= Betty Loo Taylor =

American jazz musician (1929–2016)

Betty Loo Taylor (February 27, 1929 – December 21, 2016) was an American jazz pianist and musician, known as Hawaii's "First Lady of Jazz." She was the subject of the 2003 documentary, They Call Her Lady Fingers: The Betty Loo Taylor Story, by husband-and-wife filmmakers, Patricia Gillespie and Sam Polson.

Taylor was born on February 27, 1929, and showed a natural musical ability as a child. She moved from Hawaii to New York City in the 1940s, where she attended music school and became a pianist. She returned to Hawaii during the 1950s.

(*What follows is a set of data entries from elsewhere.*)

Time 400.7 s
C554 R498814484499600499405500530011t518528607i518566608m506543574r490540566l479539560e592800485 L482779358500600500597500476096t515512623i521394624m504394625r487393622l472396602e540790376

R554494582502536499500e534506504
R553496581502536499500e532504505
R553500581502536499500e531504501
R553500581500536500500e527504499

Taylor performed regularly at the Trappers club in Waikiki during the 1970s and 1980s, alongside her longtime musical partner, singer Jimmy Borges, who also died in 2016. She continued to perform at the Kahala Hotel & Resort on Oahu throughout the 1990s and 2000s.

In 2008, Taylor won a 2008 Na Hoku Hanohano Award for a jazz album she recorded with Joy Abbott. She also received praise for her arrangements and accompaniment of Alvin Ing on his 2010 CD, "Swing With Ing" which included Loo's nephew Steve playing bass. In 2012, she was also awarded Na Hoku Hanohano's lifetime achievement award.

Betty Loo Taylor died at Palolo Chinese Home in Honolulu on December 21, 2016, at age 87. Taylor, who was being treated for pneumonia at the time, had suffered a stroke approximately six months before her death.